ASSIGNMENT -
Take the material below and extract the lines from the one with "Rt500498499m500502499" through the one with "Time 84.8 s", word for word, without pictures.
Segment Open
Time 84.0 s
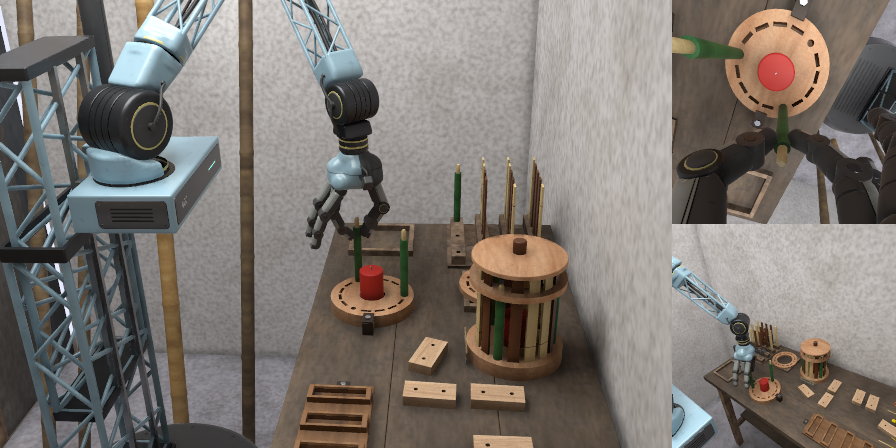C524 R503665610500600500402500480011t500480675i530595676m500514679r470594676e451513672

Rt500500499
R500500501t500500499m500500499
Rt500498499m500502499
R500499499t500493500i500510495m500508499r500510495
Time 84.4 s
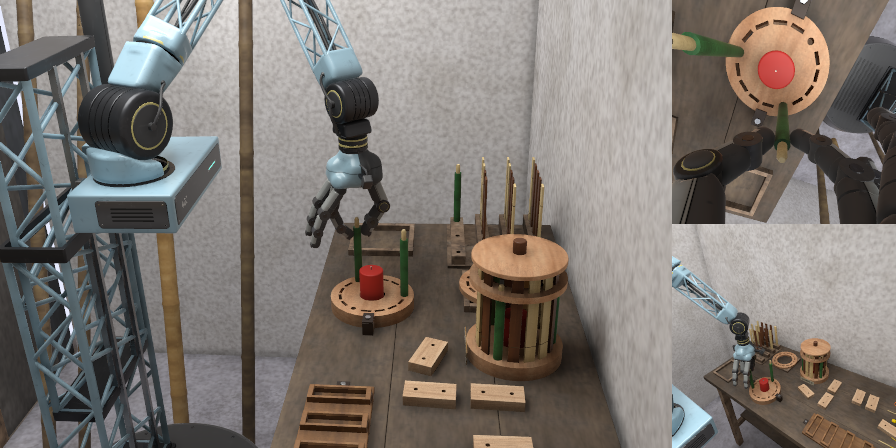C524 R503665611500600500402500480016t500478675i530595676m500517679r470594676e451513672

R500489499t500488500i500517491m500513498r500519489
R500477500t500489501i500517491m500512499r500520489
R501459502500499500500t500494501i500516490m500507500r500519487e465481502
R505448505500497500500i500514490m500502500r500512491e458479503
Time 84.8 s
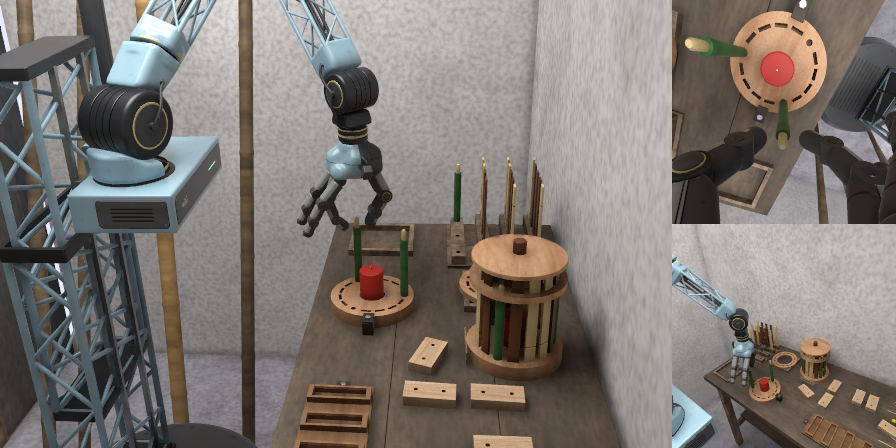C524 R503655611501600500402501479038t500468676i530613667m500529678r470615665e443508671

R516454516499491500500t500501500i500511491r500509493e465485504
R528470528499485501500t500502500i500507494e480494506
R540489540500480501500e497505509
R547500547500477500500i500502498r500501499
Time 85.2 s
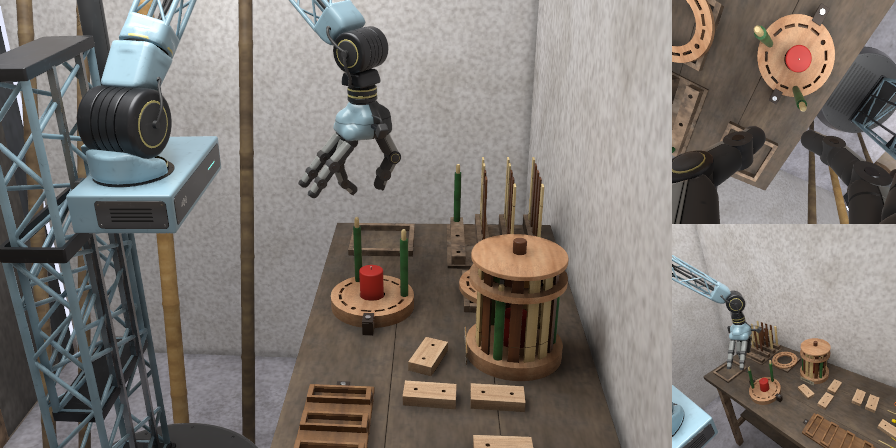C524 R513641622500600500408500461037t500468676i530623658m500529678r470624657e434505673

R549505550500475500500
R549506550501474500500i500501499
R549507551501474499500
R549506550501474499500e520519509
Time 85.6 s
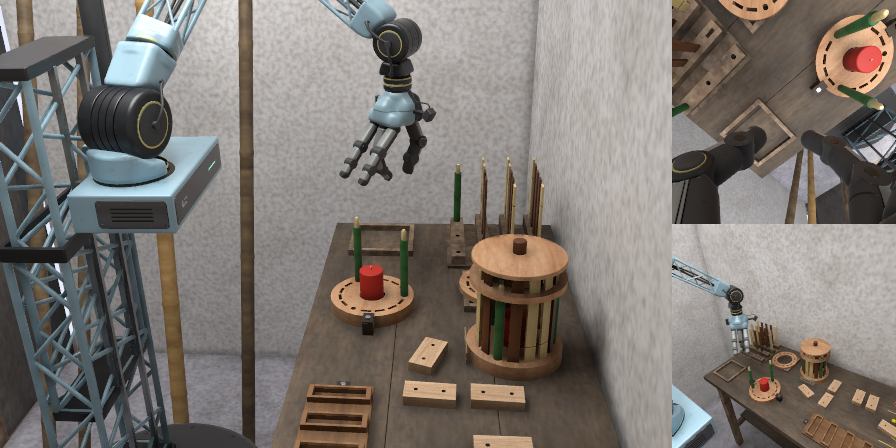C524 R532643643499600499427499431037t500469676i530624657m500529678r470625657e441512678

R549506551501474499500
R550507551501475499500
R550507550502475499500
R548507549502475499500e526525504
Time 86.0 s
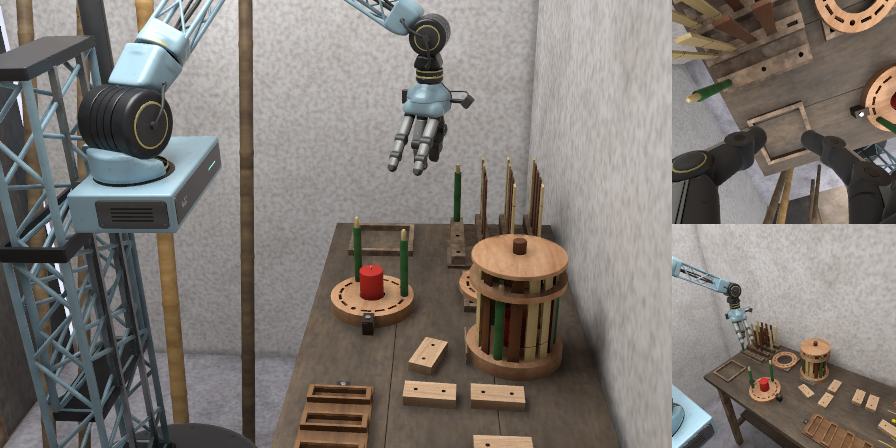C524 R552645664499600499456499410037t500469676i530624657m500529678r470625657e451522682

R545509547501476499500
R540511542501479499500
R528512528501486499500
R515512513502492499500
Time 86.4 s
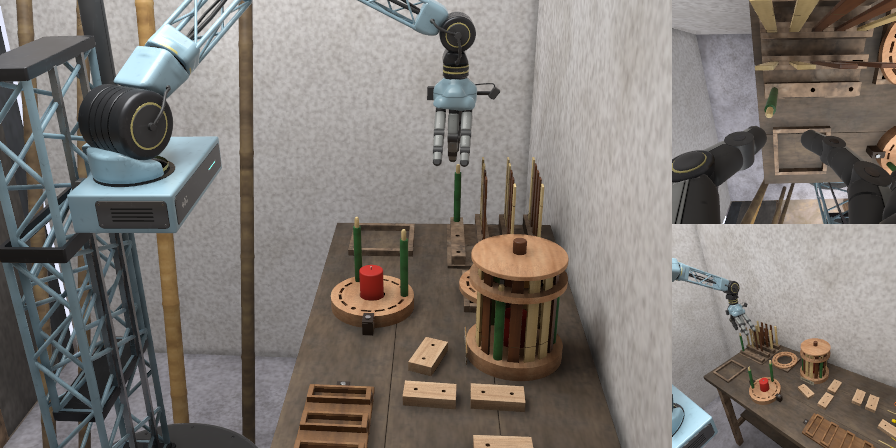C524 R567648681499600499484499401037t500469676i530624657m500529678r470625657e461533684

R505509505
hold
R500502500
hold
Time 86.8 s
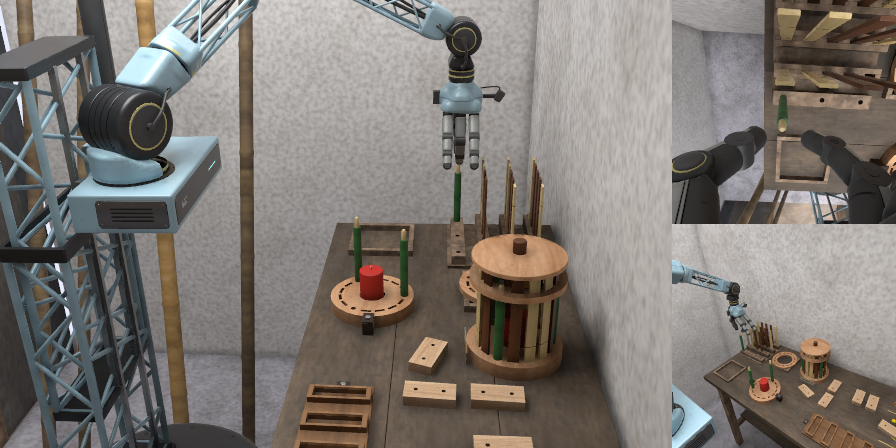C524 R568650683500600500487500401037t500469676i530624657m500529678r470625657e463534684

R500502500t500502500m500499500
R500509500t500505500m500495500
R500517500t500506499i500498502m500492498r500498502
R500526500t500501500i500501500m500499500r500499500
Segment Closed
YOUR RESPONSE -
Rt500498499m500502499
R500499499t500493500i500510495m500508499r500510495
Time 84.4 s
C524 R503665611500600500402500480016t500478675i530595676m500517679r470594676e451513672

R500489499t500488500i500517491m500513498r500519489
R500477500t500489501i500517491m500512499r500520489
R501459502500499500500t500494501i500516490m500507500r500519487e465481502
R505448505500497500500i500514490m500502500r500512491e458479503
Time 84.8 s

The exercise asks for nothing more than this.